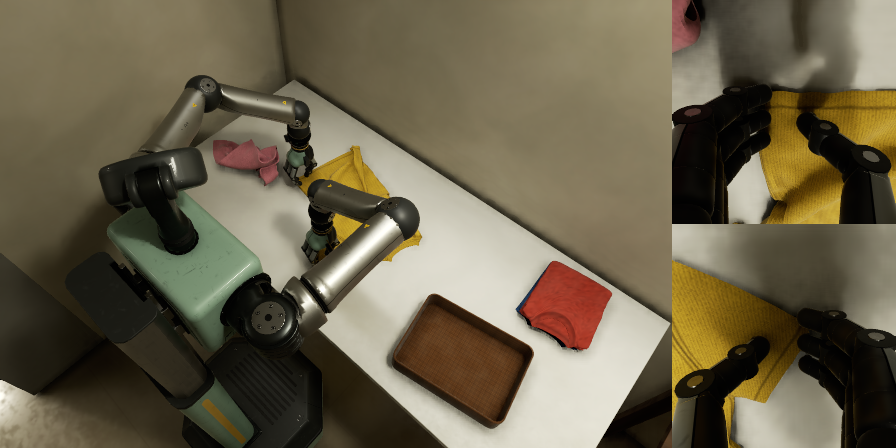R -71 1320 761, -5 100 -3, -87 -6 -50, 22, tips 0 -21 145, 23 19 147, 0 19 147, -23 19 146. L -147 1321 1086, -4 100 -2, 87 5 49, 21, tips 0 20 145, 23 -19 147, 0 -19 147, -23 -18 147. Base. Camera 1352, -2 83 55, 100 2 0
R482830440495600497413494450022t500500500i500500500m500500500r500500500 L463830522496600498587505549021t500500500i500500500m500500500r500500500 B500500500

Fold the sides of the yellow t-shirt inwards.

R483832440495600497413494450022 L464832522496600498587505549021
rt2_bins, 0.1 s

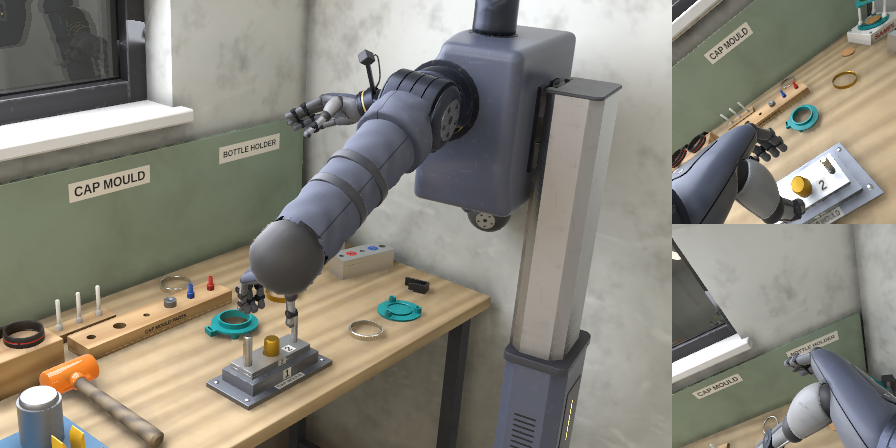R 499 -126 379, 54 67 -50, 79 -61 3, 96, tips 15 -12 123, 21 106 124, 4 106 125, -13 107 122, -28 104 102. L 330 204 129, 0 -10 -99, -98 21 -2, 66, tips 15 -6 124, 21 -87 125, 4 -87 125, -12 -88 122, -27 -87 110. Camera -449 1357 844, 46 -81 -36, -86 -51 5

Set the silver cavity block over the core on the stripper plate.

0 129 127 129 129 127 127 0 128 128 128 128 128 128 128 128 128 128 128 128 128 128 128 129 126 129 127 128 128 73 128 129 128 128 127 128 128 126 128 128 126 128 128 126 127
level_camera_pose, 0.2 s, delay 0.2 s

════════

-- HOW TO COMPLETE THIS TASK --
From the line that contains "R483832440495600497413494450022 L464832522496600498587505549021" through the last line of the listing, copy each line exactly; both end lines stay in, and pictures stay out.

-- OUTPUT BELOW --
R483832440495600497413494450022 L464832522496600498587505549021
rt2_bins, 0.1 s

R 499 -126 379, 54 67 -50, 79 -61 3, 96, tips 15 -12 123, 21 106 124, 4 106 125, -13 107 122, -28 104 102. L 330 204 129, 0 -10 -99, -98 21 -2, 66, tips 15 -6 124, 21 -87 125, 4 -87 125, -12 -88 122, -27 -87 110. Camera -449 1357 844, 46 -81 -36, -86 -51 5

Set the silver cavity block over the core on the stripper plate.

0 129 127 129 129 127 127 0 128 128 128 128 128 128 128 128 128 128 128 128 128 128 128 129 126 129 127 128 128 73 128 129 128 128 127 128 128 126 128 128 126 128 128 126 127
level_camera_pose, 0.2 s, delay 0.2 s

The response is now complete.